Al’s View: World Series and Memories of a Better Time?

The World Series and Memories of a Better Time?

By: Al Hudson-December 19, 2007


Being a baseball man, the World Series is a special time for me and millions of other sports fans across the nation. For most little boys, the first competitive sports action for us was Little League baseball. Going to the field with our Dads for the first time was one of our most precious memories.
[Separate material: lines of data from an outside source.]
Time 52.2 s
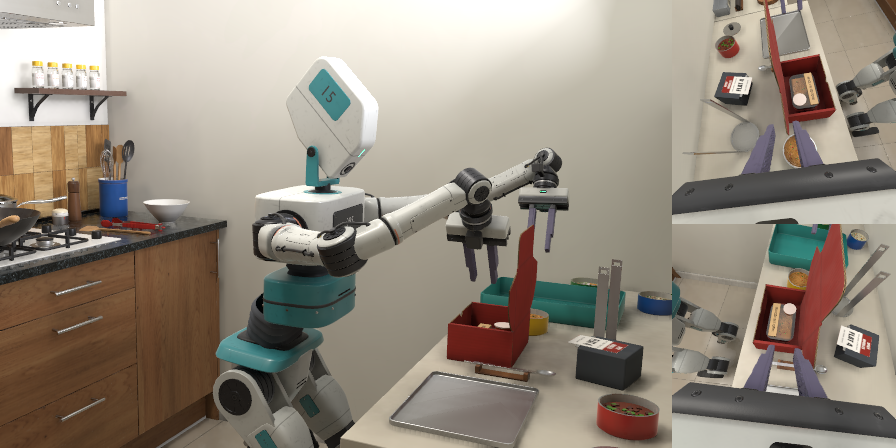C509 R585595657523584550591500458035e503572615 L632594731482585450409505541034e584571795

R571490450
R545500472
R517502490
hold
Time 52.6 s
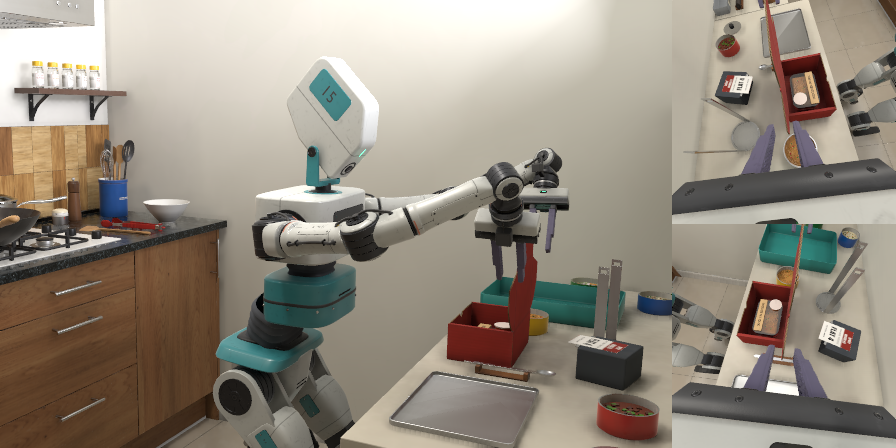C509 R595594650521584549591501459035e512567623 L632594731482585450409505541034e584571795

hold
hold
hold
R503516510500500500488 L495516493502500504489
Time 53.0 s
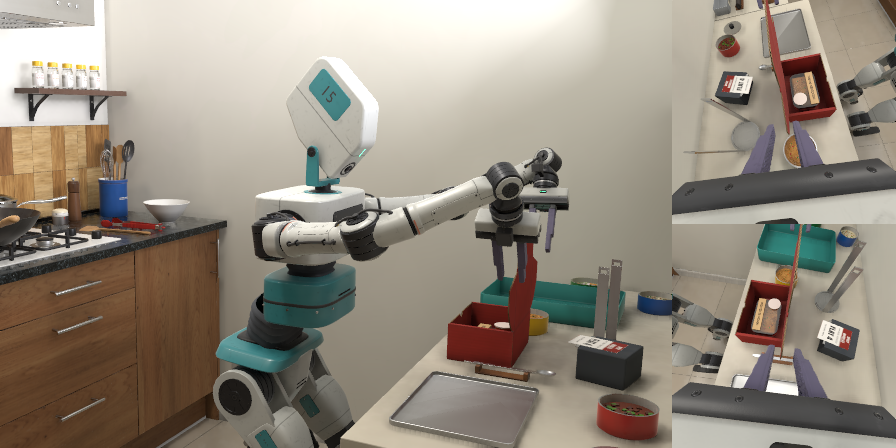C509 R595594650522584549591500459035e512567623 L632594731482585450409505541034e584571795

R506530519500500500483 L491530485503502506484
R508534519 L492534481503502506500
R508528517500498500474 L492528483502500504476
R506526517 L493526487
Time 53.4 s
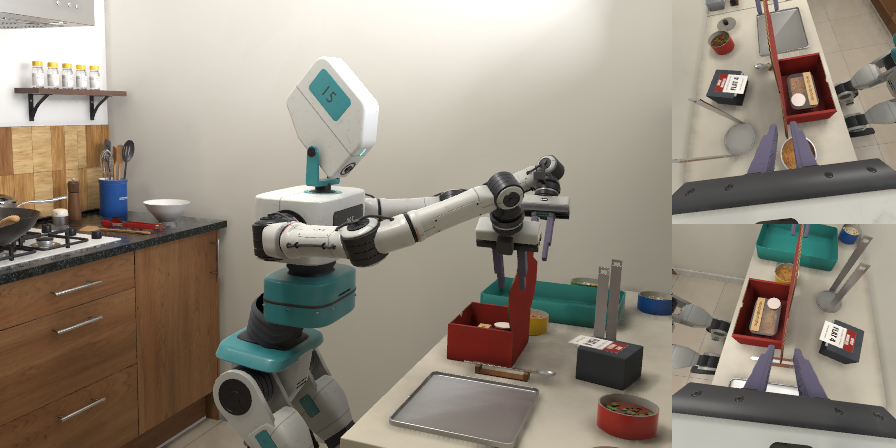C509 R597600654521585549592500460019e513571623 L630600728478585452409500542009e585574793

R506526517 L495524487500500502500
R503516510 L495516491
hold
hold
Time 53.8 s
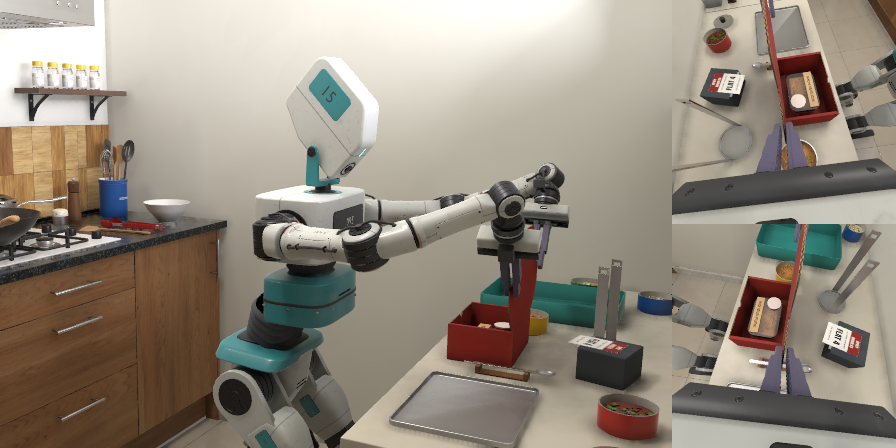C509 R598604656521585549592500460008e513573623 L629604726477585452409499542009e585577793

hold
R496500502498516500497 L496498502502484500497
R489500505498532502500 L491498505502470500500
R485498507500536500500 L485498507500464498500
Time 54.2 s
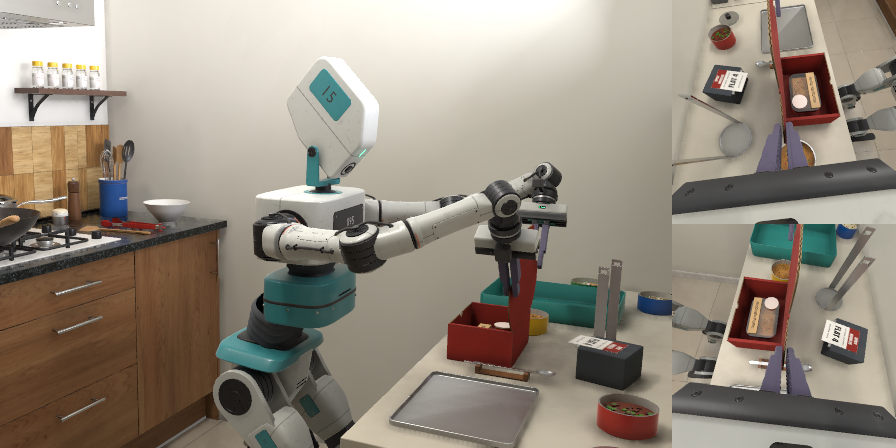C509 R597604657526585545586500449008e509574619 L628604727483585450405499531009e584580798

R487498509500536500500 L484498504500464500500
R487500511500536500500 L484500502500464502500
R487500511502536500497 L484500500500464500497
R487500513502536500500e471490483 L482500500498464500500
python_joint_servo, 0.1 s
The 1950’s, when I played Little League ball, was a time of family. Dad’s first obligation after work was to play catch in the backyard. Most fathers had played the game with their Dads and there was an obligation to pass the game on to the next generation. Mom understood the importance of baseball. Everything from meals to vacation was planned around their son’s baseball games and practices. Parents did not miss a game or a practice, because this was their responsibility as a parent.

Sadly, times have changed. Most parents are split as to their obligations. Some families still embrace the opportunity to be a positive influence in their son’s, and now daughter’s, life in athletics. If you go to any ball field, you will find Moms and Dads coaching, working the concession stand and helping with field maintenance. However, the vast majority of us don’t understand the importance of this mission. Too many kids are dropped off at the field for practice and games, only to have the parents return two hours later to pick up their children. Little do they understand the absolute joy of seeing their children with a chance to compete in a positive learning experience.

Can you imagine the time a player gets their first hit, and there is no one from the family there to share it with.

While on the subject, how about sponsors for sports programs within the community? I noticed several sponsors for the World Series that are prominent in our area.

How about getting involved locally?

I am not going to mention names of companies, but all local businesses should be involved in youth activities.

Baseball, football, volleyball, soccer, basketball or any other sport that involves young people should be supported. We have all heard the phrase “The children are our future”.

Step up and be counted. Parents, grandparents, businesses and former players are all needed to help mold the future of our children.

I must admit the joy of seeing Carl Yastrzemski and his teammates from 1967 brought back happy memories of a time before Woodstock, disco, free love and the disintegration of the American family. The loss of Dad to the family has caused most of the situations that are prevalent in our society today. In too many cases, Dad isn’t home after work to play catch in the yard.

In addition, I reflect to the passing of Jim Mitchell. As a young black man, growing up in Shelbyville, TN, Mitchell was subjected to a segregated education and athletic experience.

Do we want to return to those times?

Mitchell, an exceptional athlete, survived and went on to become an NFL star with the Atlanta Falcons. But how many young black athletes missed their opportunity because of their “situation”.

Happier times, yes. Less troubled times, yes. But we live in a much better environment now. Education levels are far advanced from the 1950’s. Equal opportunity has provided a more well-rounded society capable of greater achievement.

Negro Leagues Baseball: Along that vein, how do you feel about Buck O’Neil and the baseball Hall of Fame? O’Neil was an outstanding contributor to the game of baseball. A player in the Negro Leagues before Jackie Robinson broke the color barrier. O’Neil, too old to capitalize on the opportunity, was an ambassador to baseball until his passing at age 95. The first black coach in Major League baseball, he taught the game to both black and white without prejudice. He continued to speak to numerous groups about the benefits of youth participation in baseball until his death.

The Hall of Fame recently awarded a Lifetime Achievement award posthumously to O’Neil, will erect a statue inside the museum and rename the award the Buck O’Neil Lifetime Achievement Award.

Congratulations to the Hall of Fame. But why now?

Before his passing, he failed by two votes of being inducted. Shame on you for not recognizing him before he died.

However, in true O’Neil style, he was quoted as saying “ As much as I would have loved to be inducted into the Hall of Fame, the players that I may have helped along the way are the greatest award a man can have”.

Question: What was the price of a box seat for Game 7 of the World Series if played in Boston? Would you believe that you could have purchased those tickets on a popular “non scalping” web site for only $20,589.00 per ticket. No, that is not a misprint, $20,589.00 per ticket. Most youth sports programs could run their entire operation on $20,000.00 and let the kids play for free. I hope this column makes you think.